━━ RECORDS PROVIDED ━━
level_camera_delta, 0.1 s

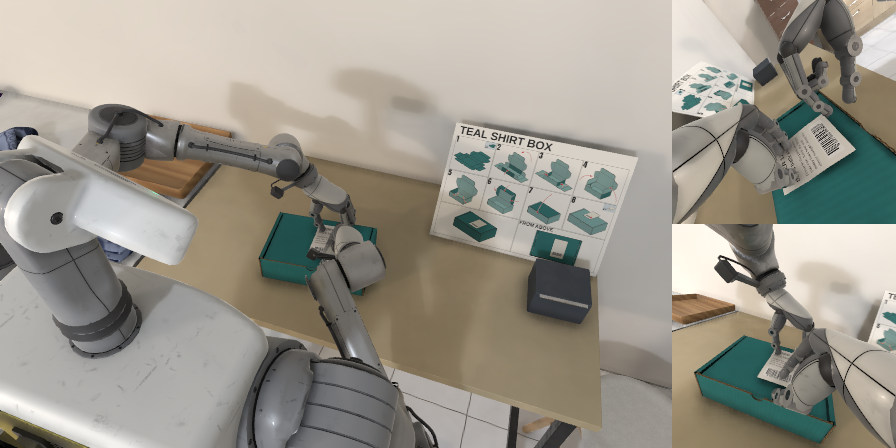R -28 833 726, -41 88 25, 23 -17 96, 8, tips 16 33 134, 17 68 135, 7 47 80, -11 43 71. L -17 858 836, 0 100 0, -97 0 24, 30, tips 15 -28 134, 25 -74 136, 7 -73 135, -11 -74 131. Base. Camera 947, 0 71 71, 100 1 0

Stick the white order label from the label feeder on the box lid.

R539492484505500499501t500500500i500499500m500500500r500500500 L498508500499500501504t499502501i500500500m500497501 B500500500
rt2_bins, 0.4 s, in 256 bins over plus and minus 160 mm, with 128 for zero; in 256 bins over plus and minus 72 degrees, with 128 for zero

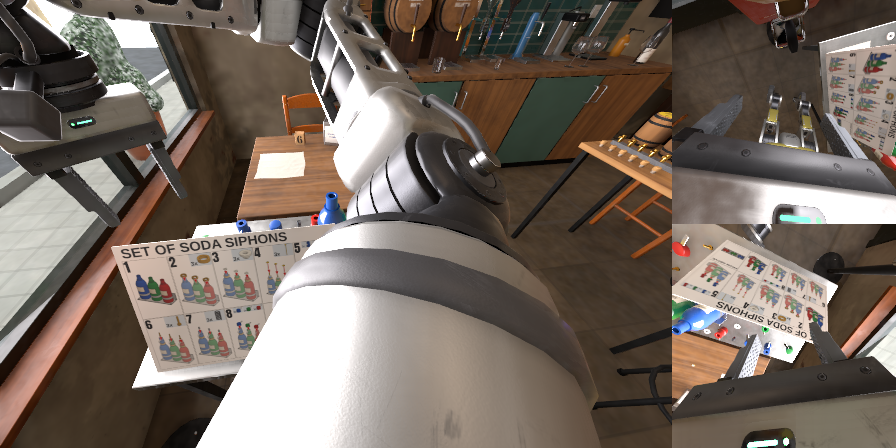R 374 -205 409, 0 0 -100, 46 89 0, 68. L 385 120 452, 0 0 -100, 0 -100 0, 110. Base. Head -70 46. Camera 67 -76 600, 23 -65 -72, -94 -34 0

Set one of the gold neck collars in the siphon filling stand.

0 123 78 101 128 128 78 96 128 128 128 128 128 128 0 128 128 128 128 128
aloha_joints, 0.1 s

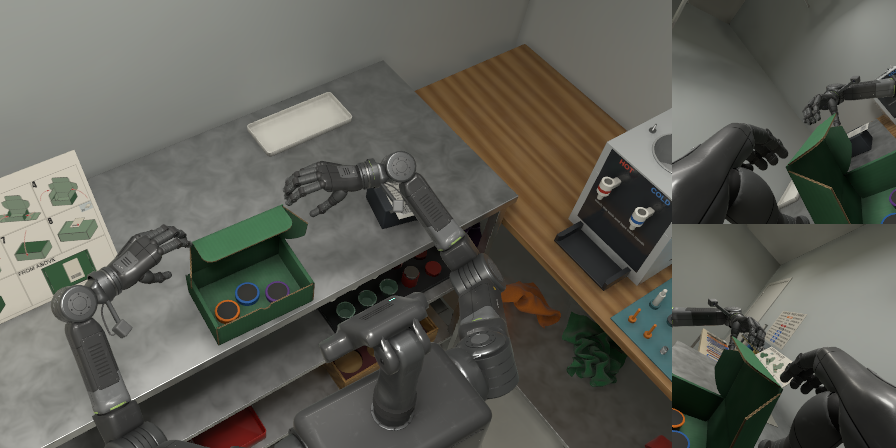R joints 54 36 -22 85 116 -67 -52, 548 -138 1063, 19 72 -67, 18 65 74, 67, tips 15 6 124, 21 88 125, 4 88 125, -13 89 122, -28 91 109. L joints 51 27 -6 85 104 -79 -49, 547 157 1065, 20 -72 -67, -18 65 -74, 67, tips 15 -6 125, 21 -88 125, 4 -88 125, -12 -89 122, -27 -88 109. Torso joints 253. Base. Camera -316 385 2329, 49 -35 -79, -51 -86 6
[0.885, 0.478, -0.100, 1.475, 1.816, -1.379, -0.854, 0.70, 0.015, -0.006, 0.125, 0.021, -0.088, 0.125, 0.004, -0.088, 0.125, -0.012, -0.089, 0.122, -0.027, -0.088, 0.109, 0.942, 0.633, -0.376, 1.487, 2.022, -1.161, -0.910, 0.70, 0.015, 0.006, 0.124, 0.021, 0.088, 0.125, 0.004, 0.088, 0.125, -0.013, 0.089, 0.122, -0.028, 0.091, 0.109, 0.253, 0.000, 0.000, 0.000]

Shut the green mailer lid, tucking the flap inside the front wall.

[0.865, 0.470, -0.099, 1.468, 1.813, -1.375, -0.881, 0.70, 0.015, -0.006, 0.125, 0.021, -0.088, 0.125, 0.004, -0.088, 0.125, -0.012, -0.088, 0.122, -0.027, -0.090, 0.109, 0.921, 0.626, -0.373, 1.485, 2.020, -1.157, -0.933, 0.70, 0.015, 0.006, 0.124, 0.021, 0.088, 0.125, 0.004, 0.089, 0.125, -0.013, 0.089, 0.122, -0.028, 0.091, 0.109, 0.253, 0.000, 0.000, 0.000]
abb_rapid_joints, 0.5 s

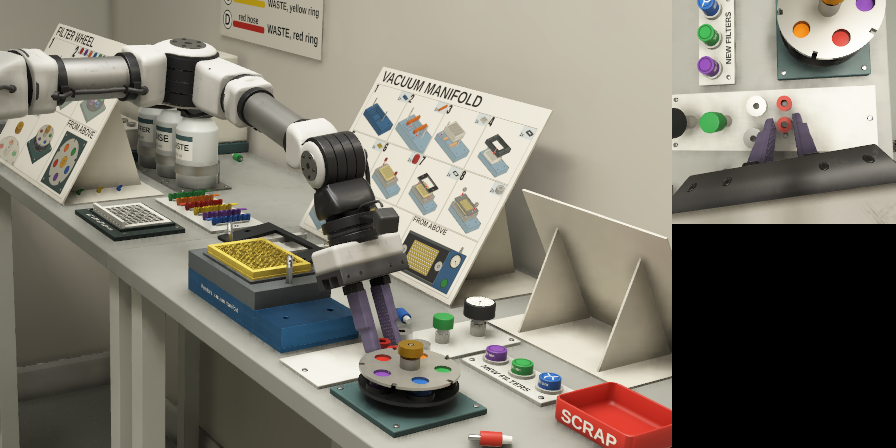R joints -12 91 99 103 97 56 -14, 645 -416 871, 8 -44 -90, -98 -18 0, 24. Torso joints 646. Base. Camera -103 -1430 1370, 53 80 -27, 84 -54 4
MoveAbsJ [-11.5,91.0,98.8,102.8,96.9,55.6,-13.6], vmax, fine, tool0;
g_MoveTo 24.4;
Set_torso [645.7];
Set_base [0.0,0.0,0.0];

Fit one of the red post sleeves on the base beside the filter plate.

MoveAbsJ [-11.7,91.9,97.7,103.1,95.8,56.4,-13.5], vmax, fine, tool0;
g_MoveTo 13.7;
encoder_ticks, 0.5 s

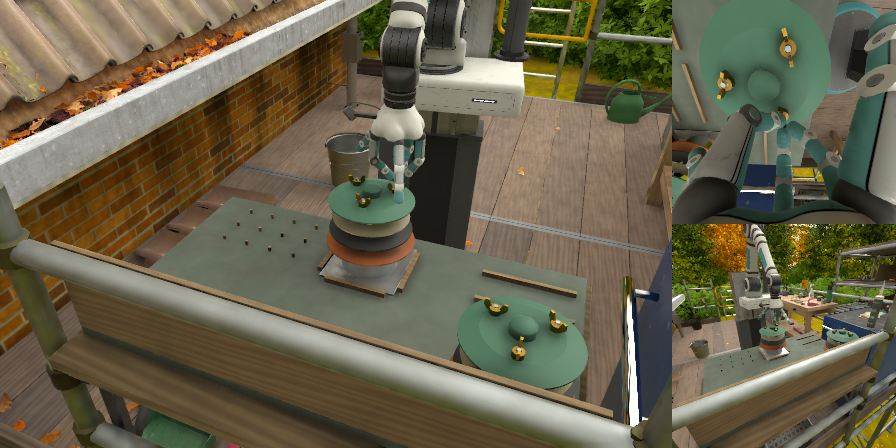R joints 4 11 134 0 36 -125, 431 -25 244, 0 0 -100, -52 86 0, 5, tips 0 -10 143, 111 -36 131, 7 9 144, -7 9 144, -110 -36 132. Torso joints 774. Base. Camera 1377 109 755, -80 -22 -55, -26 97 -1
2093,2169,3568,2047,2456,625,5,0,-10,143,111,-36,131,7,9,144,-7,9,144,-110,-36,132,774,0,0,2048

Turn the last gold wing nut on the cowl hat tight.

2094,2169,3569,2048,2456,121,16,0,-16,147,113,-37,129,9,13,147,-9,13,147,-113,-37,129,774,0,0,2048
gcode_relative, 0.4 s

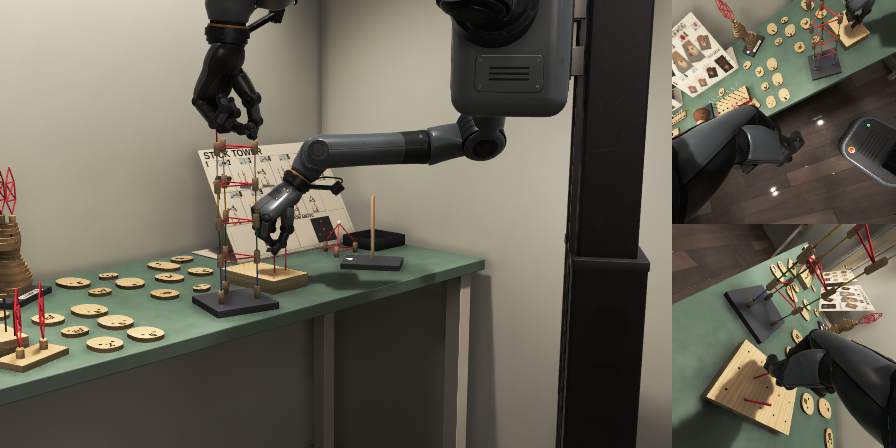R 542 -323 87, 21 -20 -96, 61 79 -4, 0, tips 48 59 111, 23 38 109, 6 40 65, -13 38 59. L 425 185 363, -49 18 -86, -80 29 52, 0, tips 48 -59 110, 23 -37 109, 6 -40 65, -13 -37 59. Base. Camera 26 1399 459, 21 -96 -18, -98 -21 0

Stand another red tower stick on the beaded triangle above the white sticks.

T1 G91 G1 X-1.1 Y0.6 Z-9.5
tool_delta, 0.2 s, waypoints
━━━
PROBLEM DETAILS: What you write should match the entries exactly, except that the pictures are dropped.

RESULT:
level_camera_delta, 0.1 s

R -28 833 726, -41 88 25, 23 -17 96, 8, tips 16 33 134, 17 68 135, 7 47 80, -11 43 71. L -17 858 836, 0 100 0, -97 0 24, 30, tips 15 -28 134, 25 -74 136, 7 -73 135, -11 -74 131. Base. Camera 947, 0 71 71, 100 1 0

Stick the white order label from the label feeder on the box lid.

R539492484505500499501t500500500i500499500m500500500r500500500 L498508500499500501504t499502501i500500500m500497501 B500500500
rt2_bins, 0.4 s, in 256 bins over plus and minus 160 mm, with 128 for zero; in 256 bins over plus and minus 72 degrees, with 128 for zero

R 374 -205 409, 0 0 -100, 46 89 0, 68. L 385 120 452, 0 0 -100, 0 -100 0, 110. Base. Head -70 46. Camera 67 -76 600, 23 -65 -72, -94 -34 0

Set one of the gold neck collars in the siphon filling stand.

0 123 78 101 128 128 78 96 128 128 128 128 128 128 0 128 128 128 128 128
aloha_joints, 0.1 s

R joints 54 36 -22 85 116 -67 -52, 548 -138 1063, 19 72 -67, 18 65 74, 67, tips 15 6 124, 21 88 125, 4 88 125, -13 89 122, -28 91 109. L joints 51 27 -6 85 104 -79 -49, 547 157 1065, 20 -72 -67, -18 65 -74, 67, tips 15 -6 125, 21 -88 125, 4 -88 125, -12 -89 122, -27 -88 109. Torso joints 253. Base. Camera -316 385 2329, 49 -35 -79, -51 -86 6
[0.885, 0.478, -0.100, 1.475, 1.816, -1.379, -0.854, 0.70, 0.015, -0.006, 0.125, 0.021, -0.088, 0.125, 0.004, -0.088, 0.125, -0.012, -0.089, 0.122, -0.027, -0.088, 0.109, 0.942, 0.633, -0.376, 1.487, 2.022, -1.161, -0.910, 0.70, 0.015, 0.006, 0.124, 0.021, 0.088, 0.125, 0.004, 0.088, 0.125, -0.013, 0.089, 0.122, -0.028, 0.091, 0.109, 0.253, 0.000, 0.000, 0.000]

Shut the green mailer lid, tucking the flap inside the front wall.

[0.865, 0.470, -0.099, 1.468, 1.813, -1.375, -0.881, 0.70, 0.015, -0.006, 0.125, 0.021, -0.088, 0.125, 0.004, -0.088, 0.125, -0.012, -0.088, 0.122, -0.027, -0.090, 0.109, 0.921, 0.626, -0.373, 1.485, 2.020, -1.157, -0.933, 0.70, 0.015, 0.006, 0.124, 0.021, 0.088, 0.125, 0.004, 0.089, 0.125, -0.013, 0.089, 0.122, -0.028, 0.091, 0.109, 0.253, 0.000, 0.000, 0.000]
abb_rapid_joints, 0.5 s

R joints -12 91 99 103 97 56 -14, 645 -416 871, 8 -44 -90, -98 -18 0, 24. Torso joints 646. Base. Camera -103 -1430 1370, 53 80 -27, 84 -54 4
MoveAbsJ [-11.5,91.0,98.8,102.8,96.9,55.6,-13.6], vmax, fine, tool0;
g_MoveTo 24.4;
Set_torso [645.7];
Set_base [0.0,0.0,0.0];

Fit one of the red post sleeves on the base beside the filter plate.

MoveAbsJ [-11.7,91.9,97.7,103.1,95.8,56.4,-13.5], vmax, fine, tool0;
g_MoveTo 13.7;
encoder_ticks, 0.5 s

R joints 4 11 134 0 36 -125, 431 -25 244, 0 0 -100, -52 86 0, 5, tips 0 -10 143, 111 -36 131, 7 9 144, -7 9 144, -110 -36 132. Torso joints 774. Base. Camera 1377 109 755, -80 -22 -55, -26 97 -1
2093,2169,3568,2047,2456,625,5,0,-10,143,111,-36,131,7,9,144,-7,9,144,-110,-36,132,774,0,0,2048

Turn the last gold wing nut on the cowl hat tight.

2094,2169,3569,2048,2456,121,16,0,-16,147,113,-37,129,9,13,147,-9,13,147,-113,-37,129,774,0,0,2048
gcode_relative, 0.4 s

R 542 -323 87, 21 -20 -96, 61 79 -4, 0, tips 48 59 111, 23 38 109, 6 40 65, -13 38 59. L 425 185 363, -49 18 -86, -80 29 52, 0, tips 48 -59 110, 23 -37 109, 6 -40 65, -13 -37 59. Base. Camera 26 1399 459, 21 -96 -18, -98 -21 0

Stand another red tower stick on the beaded triangle above the white sticks.

T1 G91 G1 X-1.1 Y0.6 Z-9.5
tool_delta, 0.2 s, waypoints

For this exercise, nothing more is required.